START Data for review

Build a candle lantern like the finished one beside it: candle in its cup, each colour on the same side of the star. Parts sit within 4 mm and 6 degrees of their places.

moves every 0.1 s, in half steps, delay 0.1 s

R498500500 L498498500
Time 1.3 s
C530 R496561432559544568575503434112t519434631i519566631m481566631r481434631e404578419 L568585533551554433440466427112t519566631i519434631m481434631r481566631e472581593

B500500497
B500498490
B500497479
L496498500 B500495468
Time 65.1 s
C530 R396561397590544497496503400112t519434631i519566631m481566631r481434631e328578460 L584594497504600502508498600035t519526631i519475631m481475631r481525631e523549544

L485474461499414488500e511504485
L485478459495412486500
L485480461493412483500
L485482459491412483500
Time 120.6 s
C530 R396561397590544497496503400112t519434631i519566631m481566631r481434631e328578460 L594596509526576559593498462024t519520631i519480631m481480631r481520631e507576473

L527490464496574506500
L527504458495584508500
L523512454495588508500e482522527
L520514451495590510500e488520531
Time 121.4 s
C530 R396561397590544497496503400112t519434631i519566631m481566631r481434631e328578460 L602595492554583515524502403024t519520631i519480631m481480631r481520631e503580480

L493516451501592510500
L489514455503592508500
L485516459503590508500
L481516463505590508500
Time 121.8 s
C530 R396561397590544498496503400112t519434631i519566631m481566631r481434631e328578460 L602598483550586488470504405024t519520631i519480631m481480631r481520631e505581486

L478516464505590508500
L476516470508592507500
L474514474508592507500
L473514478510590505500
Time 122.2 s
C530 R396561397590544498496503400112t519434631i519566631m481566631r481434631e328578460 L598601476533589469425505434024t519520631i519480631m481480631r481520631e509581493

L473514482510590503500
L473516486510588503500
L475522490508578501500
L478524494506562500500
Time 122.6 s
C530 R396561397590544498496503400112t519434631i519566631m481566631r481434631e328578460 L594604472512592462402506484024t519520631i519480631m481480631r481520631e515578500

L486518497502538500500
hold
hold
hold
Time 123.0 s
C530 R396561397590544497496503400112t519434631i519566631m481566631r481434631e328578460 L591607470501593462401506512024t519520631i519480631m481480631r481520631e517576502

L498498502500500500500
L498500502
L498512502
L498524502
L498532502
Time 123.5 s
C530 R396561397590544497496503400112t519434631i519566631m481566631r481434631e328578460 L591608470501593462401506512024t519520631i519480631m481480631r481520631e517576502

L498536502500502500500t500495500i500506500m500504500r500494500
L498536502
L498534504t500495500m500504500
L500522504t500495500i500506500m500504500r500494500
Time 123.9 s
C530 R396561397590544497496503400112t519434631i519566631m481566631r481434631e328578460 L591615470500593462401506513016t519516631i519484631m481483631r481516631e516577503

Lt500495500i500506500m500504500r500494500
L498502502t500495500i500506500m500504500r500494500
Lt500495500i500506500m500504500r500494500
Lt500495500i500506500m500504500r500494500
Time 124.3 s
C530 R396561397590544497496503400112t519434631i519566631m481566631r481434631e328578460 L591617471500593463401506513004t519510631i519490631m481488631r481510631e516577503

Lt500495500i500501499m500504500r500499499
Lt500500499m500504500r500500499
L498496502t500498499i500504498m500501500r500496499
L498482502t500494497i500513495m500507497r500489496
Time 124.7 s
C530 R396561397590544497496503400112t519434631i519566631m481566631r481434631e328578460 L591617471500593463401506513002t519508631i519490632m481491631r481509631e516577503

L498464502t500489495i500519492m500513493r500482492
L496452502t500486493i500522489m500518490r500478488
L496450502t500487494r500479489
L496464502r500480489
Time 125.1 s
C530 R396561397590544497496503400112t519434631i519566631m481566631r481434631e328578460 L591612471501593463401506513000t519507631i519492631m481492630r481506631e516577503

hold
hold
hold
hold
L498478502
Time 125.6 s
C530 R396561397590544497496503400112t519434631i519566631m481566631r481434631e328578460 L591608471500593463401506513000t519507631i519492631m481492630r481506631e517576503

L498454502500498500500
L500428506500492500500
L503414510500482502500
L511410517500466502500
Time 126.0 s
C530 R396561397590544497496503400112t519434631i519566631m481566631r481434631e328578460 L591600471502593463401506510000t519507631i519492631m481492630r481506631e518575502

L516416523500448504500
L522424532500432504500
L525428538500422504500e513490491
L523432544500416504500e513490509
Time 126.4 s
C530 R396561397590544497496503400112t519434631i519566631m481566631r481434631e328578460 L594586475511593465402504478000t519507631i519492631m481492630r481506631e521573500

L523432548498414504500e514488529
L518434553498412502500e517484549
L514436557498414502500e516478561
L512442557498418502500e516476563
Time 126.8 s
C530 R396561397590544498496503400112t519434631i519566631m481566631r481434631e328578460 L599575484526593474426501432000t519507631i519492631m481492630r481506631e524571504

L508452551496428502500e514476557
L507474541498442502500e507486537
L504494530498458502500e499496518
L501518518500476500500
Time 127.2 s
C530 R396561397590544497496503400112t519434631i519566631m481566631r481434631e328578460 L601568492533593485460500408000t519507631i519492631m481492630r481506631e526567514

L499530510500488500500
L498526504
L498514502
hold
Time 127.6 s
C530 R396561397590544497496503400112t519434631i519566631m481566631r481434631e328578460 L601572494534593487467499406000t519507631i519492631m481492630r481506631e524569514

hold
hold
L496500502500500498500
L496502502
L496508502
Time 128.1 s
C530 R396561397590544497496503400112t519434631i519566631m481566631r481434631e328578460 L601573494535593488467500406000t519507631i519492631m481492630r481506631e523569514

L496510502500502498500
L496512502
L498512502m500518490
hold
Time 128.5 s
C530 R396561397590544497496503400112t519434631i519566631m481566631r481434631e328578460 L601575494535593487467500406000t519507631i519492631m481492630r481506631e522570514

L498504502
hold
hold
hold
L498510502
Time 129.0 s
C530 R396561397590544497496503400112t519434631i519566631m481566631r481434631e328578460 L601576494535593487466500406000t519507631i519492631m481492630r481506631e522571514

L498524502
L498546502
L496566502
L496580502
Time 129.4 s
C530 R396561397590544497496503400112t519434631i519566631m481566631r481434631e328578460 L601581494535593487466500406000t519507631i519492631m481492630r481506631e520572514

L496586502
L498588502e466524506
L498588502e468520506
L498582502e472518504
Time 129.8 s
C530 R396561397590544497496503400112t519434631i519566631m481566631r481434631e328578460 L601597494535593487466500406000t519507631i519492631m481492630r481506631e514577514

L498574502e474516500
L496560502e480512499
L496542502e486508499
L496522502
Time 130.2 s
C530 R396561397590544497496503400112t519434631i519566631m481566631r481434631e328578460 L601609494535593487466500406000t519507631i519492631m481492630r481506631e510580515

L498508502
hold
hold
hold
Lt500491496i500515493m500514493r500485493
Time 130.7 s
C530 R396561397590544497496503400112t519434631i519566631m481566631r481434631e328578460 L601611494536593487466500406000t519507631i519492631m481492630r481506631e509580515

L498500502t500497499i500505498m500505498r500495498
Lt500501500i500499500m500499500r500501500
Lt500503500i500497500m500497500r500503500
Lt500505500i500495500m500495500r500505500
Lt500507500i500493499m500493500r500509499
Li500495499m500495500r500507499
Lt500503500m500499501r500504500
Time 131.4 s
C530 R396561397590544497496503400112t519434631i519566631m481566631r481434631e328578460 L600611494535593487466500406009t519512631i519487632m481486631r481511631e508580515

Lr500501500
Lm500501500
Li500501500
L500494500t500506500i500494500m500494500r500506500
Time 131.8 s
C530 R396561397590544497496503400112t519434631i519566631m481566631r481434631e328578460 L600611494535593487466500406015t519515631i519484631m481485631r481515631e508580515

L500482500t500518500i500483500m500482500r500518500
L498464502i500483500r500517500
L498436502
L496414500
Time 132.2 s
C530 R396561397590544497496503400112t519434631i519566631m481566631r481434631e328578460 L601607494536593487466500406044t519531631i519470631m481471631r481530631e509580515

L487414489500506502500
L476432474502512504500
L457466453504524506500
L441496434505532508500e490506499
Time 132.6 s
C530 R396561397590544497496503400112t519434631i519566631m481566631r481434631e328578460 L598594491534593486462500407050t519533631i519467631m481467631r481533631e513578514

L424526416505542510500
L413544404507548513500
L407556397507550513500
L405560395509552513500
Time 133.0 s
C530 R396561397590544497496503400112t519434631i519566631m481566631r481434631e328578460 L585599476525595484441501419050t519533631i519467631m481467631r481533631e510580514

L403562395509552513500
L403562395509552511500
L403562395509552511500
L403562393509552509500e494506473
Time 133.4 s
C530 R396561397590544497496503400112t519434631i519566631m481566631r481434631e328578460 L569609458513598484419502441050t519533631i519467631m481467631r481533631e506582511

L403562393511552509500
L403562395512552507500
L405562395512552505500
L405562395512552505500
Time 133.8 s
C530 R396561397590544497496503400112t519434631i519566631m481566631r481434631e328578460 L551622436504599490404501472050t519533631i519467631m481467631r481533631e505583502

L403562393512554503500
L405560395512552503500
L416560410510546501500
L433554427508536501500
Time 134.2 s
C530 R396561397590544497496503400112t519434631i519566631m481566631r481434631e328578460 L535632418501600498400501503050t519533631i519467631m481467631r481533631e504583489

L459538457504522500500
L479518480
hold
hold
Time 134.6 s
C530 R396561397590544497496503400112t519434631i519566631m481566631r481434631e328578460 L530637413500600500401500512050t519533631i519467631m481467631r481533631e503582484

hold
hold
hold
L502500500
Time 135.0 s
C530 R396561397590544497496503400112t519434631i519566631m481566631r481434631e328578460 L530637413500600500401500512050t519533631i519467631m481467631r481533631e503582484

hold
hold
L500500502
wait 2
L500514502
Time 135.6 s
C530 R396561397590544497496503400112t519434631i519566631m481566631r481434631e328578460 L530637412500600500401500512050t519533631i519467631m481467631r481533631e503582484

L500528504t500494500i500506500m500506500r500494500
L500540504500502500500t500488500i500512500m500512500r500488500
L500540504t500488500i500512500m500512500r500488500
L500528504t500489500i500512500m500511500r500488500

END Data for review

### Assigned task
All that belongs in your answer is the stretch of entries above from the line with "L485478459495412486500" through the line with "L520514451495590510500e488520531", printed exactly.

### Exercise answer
L485478459495412486500
L485480461493412483500
L485482459491412483500
Time 120.6 s
C530 R396561397590544497496503400112t519434631i519566631m481566631r481434631e328578460 L594596509526576559593498462024t519520631i519480631m481480631r481520631e507576473

L527490464496574506500
L527504458495584508500
L523512454495588508500e482522527
L520514451495590510500e488520531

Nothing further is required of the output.